- 1964-04-21 — The existing National Spiritual Assembly of North West Africa that had been formed in 1956 was split into two regions, the "new" North West Africa region and the Spiritual Assembly of West Africa with its seat in Monrovia.
This latter assembly, Spiritual Assembly of West Africa, Ivory Coast; Mali, and Upper Volta, had jurisdiction over the following countries: Liberia, Sierra Leone, Guinea, Gambia, Senegal, Portuguese Guinea, and Cape Verde Islands. [BW14p96; BN No 393 Dec 1964 p2 ]
- 1971-00-00 — The first three people to become Bahá'ís in Guinea enrolled. [BINS45]
- 1975-01-01 — Shidan and Susan Kouchekzadeh, an Iranian-British couple pioneering in Sierra Leone, arrived in Conakry, the first Bahá'ís to settle in Guinea.

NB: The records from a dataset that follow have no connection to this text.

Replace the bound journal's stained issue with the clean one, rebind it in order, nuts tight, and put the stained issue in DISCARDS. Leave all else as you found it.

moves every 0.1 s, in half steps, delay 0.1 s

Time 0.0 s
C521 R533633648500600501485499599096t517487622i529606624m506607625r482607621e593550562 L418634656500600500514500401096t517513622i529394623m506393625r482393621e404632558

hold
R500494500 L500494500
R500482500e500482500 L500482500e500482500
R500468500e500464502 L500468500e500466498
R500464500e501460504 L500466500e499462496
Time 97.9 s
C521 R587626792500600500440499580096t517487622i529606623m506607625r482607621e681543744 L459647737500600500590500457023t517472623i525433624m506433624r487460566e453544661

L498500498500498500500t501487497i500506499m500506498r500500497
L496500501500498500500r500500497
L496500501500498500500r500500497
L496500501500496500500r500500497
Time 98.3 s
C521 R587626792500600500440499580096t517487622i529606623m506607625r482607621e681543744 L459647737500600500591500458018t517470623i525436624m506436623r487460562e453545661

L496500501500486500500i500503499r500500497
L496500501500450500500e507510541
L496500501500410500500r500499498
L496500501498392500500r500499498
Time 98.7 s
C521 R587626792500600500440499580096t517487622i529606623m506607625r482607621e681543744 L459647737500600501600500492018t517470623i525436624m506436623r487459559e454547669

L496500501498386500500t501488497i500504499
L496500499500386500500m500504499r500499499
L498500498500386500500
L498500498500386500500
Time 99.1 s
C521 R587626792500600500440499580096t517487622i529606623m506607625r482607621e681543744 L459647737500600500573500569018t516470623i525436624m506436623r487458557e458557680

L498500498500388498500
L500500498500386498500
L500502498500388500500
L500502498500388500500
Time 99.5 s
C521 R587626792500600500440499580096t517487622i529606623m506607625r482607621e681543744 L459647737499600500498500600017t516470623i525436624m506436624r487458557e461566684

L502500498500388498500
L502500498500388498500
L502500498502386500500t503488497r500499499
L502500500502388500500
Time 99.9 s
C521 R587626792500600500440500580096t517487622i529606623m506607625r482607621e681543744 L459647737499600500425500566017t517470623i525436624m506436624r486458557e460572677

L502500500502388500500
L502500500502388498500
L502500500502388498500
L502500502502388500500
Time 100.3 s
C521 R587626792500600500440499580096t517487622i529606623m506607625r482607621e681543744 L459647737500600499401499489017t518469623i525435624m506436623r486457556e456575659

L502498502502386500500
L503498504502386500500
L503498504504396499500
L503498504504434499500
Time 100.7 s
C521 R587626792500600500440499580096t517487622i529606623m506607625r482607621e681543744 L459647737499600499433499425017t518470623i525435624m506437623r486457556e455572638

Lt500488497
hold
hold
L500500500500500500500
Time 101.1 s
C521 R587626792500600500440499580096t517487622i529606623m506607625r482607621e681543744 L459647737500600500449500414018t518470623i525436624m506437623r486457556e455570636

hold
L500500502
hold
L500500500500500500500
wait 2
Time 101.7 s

- 1975-04-21 — By this time the Bahá'í communities of Liberia and Guinea had developed sufficiently to merit their own Regional Spiritual Assembly. Previously they had been administrated by the National Spiritual Assembly of West Africa which had been formed in 1964 and re-formed in 1970. This new administrative unit, the National Spiritual Assembly of Liberia and Guinea, operated until 1982 when they each formed an independent national assembly. [BW98-99p54-55]
- 1980-00-01 — The first local spiritual assemblies in Guinea were formed.
- 1990-12-00 — The first week-long residential Bahá'í study school of Guinea was held in Guéckédou.